Malgré l’actuelle pause de trois mois de la guerre commerciale entamée par l’administration Trump, les exportateurs sont inquiets. Selon la dernière édition du baromètre d’Allianz Trade, ils sont 60 % à anticiper des conséquences négatives. Leurs inquiétudes portent en particulier sur la capacité de leurs clients à les payer en temps voulu. Voire à les payer tout court.
Sept jours. C’est l’allongement moyen des délais de paiement auquel s’attendent 25 % des répondants de l’enquête annuelle de l’assureur-crédit Allianz Trade, menée auprès de 4500 exportateurs dans 9 pays* (60 % du PIB mondial). En outre, 48 % des exportateurs interrogés s’attendent à une augmentation du risque de non-paiement, une crainte exprimée en particulier aux États-Unis, en Italie et au Royaume-Uni.
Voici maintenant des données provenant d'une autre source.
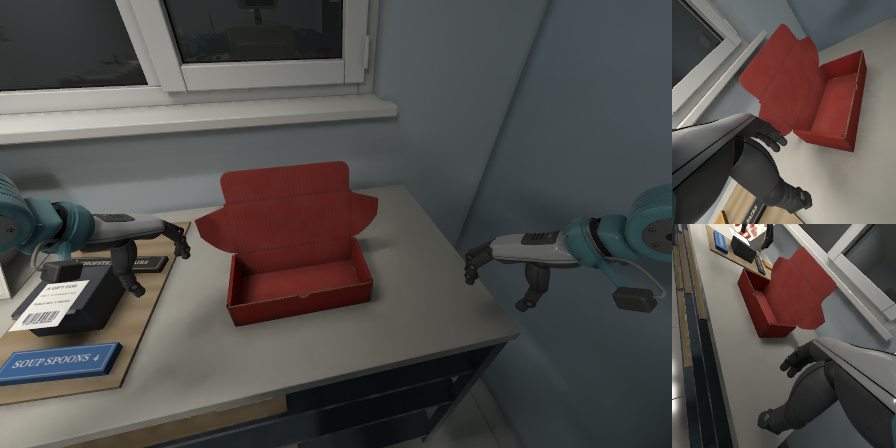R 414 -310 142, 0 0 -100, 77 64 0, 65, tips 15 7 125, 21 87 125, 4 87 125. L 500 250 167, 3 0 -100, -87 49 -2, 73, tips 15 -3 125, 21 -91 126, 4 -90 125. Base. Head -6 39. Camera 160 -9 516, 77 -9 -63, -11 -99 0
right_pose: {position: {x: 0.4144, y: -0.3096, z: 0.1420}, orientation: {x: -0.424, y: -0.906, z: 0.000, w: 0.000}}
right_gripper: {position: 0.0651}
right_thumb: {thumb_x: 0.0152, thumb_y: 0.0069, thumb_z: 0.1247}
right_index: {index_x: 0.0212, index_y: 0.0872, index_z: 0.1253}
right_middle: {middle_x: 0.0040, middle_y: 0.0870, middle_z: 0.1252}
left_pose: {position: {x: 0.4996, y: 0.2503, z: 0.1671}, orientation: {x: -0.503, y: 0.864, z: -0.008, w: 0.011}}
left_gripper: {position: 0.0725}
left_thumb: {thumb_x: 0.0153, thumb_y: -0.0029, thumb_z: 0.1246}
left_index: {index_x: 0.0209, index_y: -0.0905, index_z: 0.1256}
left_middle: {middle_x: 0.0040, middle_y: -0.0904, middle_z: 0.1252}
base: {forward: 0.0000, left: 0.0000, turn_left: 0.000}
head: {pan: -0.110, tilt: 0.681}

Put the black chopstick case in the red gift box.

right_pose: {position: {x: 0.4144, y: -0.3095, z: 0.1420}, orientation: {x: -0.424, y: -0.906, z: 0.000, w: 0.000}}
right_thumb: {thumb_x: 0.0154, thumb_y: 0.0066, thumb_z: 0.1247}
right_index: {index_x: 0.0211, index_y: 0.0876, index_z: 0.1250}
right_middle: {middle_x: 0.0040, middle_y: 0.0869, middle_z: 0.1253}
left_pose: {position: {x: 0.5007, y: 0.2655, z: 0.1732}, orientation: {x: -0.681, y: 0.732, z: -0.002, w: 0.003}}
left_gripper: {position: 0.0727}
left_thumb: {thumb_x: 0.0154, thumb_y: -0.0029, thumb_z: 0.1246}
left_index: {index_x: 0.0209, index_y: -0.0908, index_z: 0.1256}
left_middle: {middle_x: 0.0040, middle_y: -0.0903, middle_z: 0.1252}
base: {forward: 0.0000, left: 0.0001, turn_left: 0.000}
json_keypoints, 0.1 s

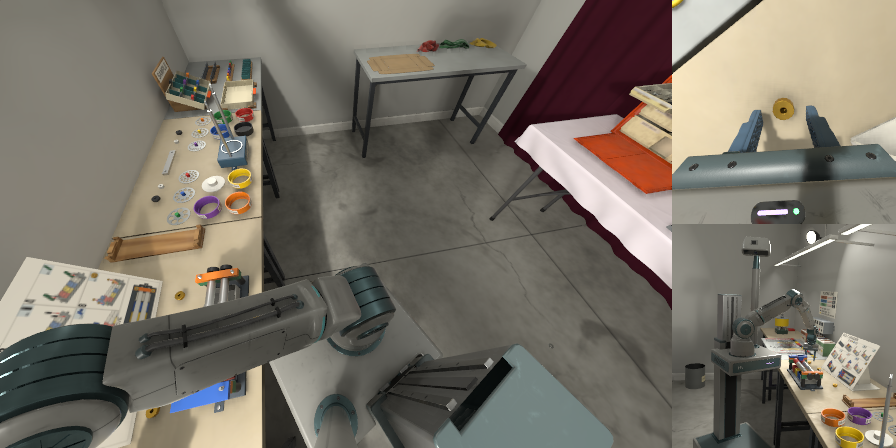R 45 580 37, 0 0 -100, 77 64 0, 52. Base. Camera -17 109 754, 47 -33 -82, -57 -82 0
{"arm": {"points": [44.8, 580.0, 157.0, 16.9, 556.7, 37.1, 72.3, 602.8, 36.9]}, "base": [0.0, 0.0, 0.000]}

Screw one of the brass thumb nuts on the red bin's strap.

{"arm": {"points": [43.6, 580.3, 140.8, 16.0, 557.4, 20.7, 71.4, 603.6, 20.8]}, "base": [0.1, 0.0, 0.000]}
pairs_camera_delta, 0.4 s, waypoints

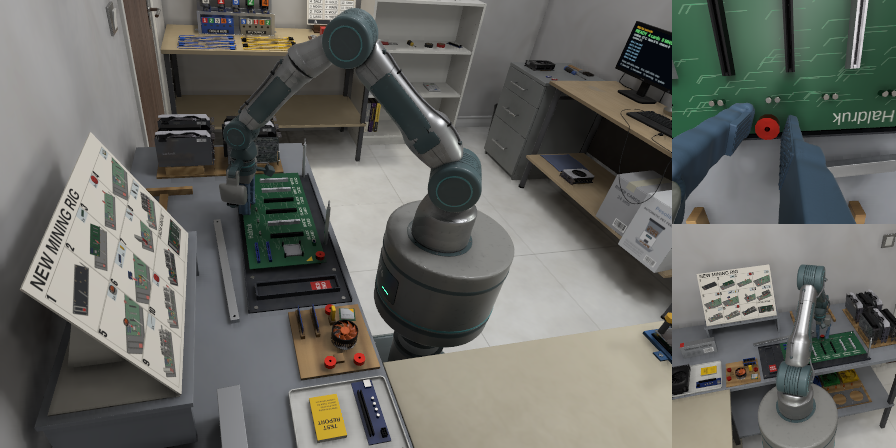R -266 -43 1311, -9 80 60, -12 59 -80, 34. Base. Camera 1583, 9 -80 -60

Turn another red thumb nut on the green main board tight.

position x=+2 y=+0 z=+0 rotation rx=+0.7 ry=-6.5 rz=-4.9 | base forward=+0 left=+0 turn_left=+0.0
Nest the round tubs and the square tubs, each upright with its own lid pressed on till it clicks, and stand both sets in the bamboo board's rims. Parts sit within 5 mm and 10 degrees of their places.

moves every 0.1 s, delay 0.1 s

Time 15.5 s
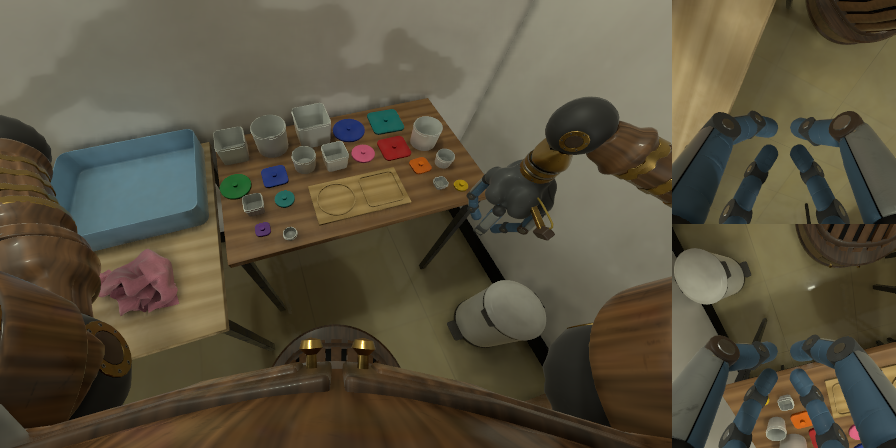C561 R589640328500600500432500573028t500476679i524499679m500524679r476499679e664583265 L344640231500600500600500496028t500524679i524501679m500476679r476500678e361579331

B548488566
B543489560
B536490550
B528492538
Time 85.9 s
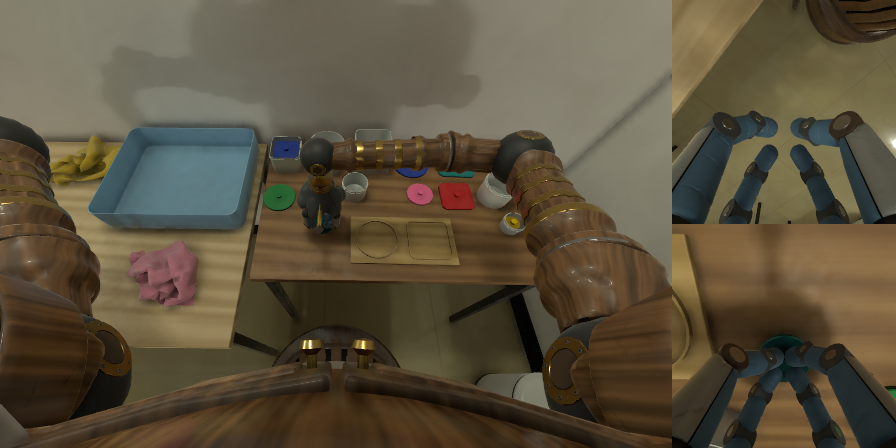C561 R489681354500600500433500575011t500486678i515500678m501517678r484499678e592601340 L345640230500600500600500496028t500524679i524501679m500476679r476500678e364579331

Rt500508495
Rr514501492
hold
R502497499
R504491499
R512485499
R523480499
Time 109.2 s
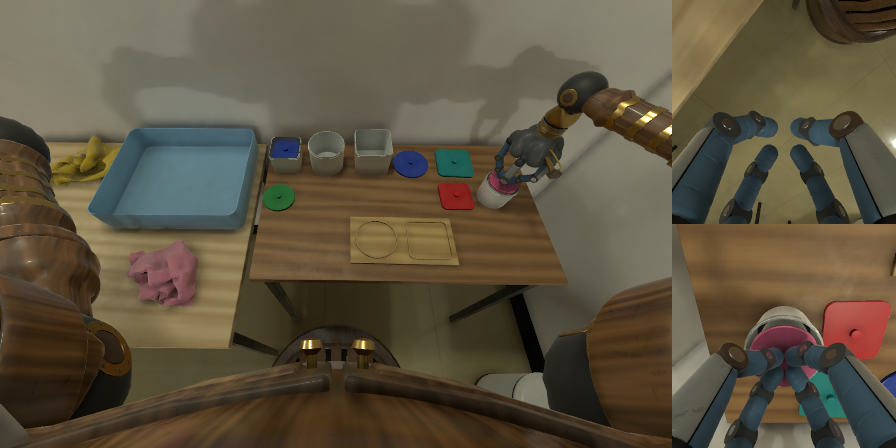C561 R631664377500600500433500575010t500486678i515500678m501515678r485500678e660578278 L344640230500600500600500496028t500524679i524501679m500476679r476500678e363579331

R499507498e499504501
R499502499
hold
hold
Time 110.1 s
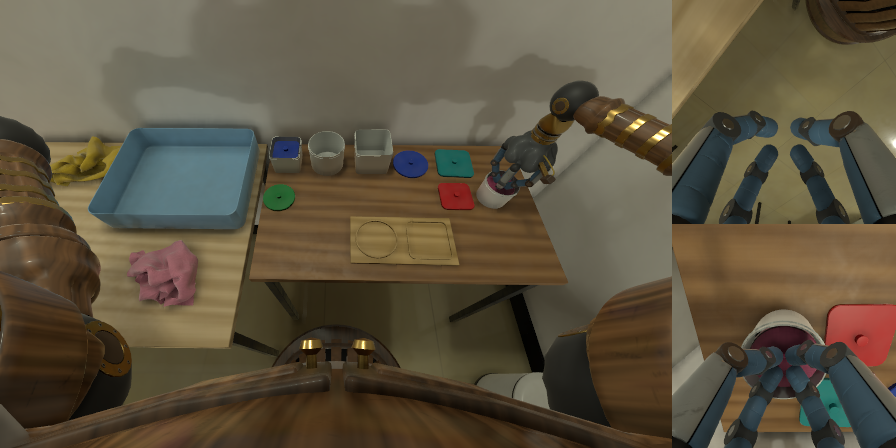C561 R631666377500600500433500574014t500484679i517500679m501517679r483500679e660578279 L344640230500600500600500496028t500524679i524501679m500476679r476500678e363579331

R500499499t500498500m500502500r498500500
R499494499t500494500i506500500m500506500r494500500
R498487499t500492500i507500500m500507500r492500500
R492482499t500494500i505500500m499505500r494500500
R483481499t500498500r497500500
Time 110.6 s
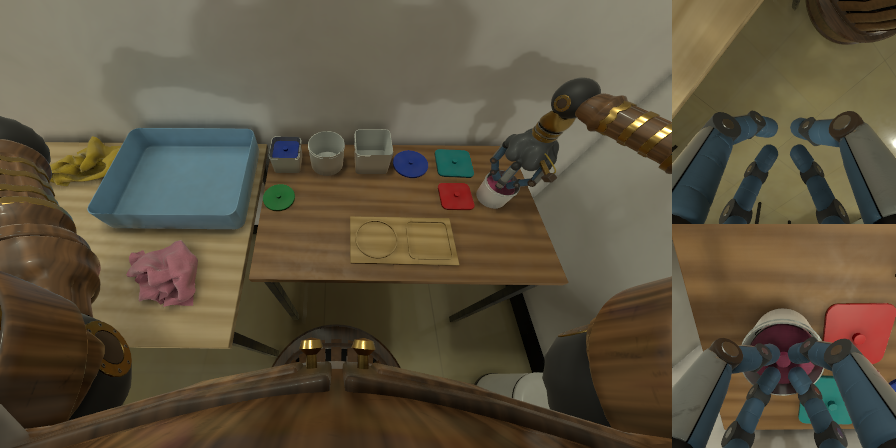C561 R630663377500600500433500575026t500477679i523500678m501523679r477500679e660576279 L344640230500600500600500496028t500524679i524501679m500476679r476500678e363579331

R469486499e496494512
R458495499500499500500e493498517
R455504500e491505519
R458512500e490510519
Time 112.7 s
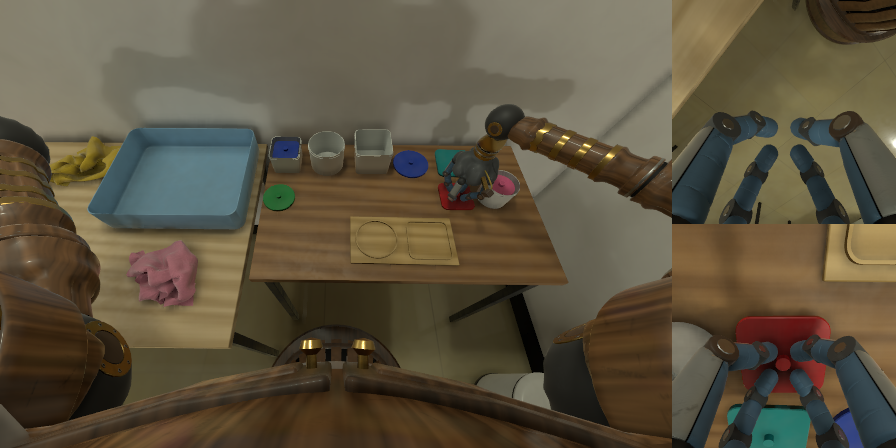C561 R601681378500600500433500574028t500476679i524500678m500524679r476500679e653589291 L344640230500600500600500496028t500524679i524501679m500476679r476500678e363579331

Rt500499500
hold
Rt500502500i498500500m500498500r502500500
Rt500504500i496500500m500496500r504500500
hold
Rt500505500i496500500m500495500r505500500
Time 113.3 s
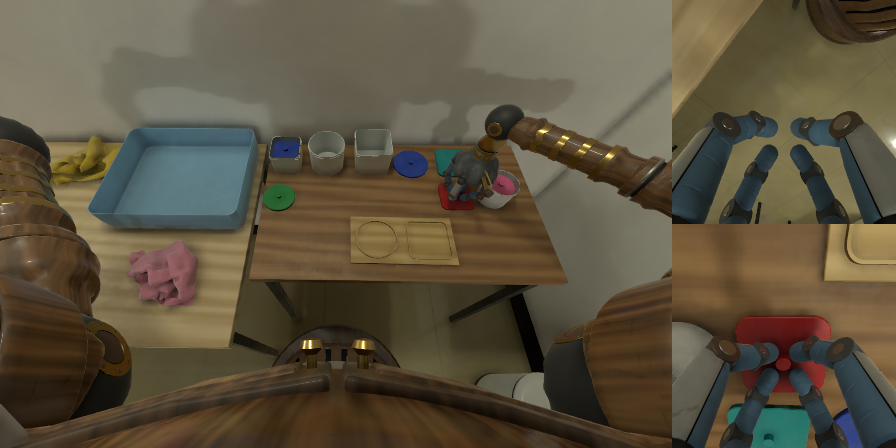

Les sondés français se montrent plus optimistes puisque « seuls » 24 % d’entre eux partagent cette inquiétude. Ils s’attendent cependant à une augmentation des défaillances de 11 % en Allemagne et 17 % en Italie.
Toutes nationalités confondues, ils ne sont en moyenne que 11 % d’exportateurs à parvenir à se faire payer dans les 30 jours. Ce pourcentage est par ailleurs nettement inférieur dans les principaux pays exportateurs (États-Unis, Chine et Allemagne).
Les entreprises font la banque
Pour le reste, environ 70 % des entreprises interrogées sont payées entre 30 et 70 jours.
L’étude d’Allianz Trade souligne que les grandes entreprises ont plus facilement tendance à proposer des délais plus longs. Ainsi 26 % de celles ayant un chiffre d’affaires supérieur à 5 milliards d’euros font face à des délais supérieurs à 70 jours. « Cela suggère que les grandes entreprises proposent des délais plus longs et tiennent de plus en plus le rôle de banque invisible », note Ana Boata, directrice de la recherche économique chez Allianz Trade.
Ce risque de non-paiement est à mettre en lien avec l’augmentation des coûts supportés par les entreprises. « Les entreprises s’adaptent à cette nouvelle donne, note Ano Kuhanathan, directeur de la recherche sur les entreprises chez Allianz Trade. Seules 18 % se disent prêtes à réduire leur marge pour rester compétitives au lieu d’augmenter leurs prix. Un tiers travaille à la diversification de leurs fournisseurs et la majorité des entreprises disent vouloir relocaliser ou au moins rapprocher leurs unités de production. »
305 milliards de dollars de pertes à l’export
Malgré les différentes stratégies mises en place pour contrer les effets des crises géopolitiques et de la guerre commerciale lancée par les États-Unis, les entreprises s’attendent à une baisse de leur activité à l’international.
« Les chiffres parlent d’eux-mêmes, estime Aylin Somersan Coqui, CEO d’Allianz Trade. Les prévisions positives sur les exportations à l’échelle mondiale sont passées de 80 % à 40 % et 42 % des entreprises d’attendent désormais à une baisse de leur chiffre d’affaires à l’export comprise entre – 2 % et – 10 %, contre seulement 5 % avant les annonces du 2 avril. Malgré les accords bilatéraux conclus récemment avec le Royaume-Uni et la Chine, les pertes mondiales à l’export atteindront 305 milliards de dollars en 2025. »
Sophie Creusillet
* Italie, France, Allemagne, Pologne, Espagne, Royaume-Uni, Singapour, Chine, Etats-Unis.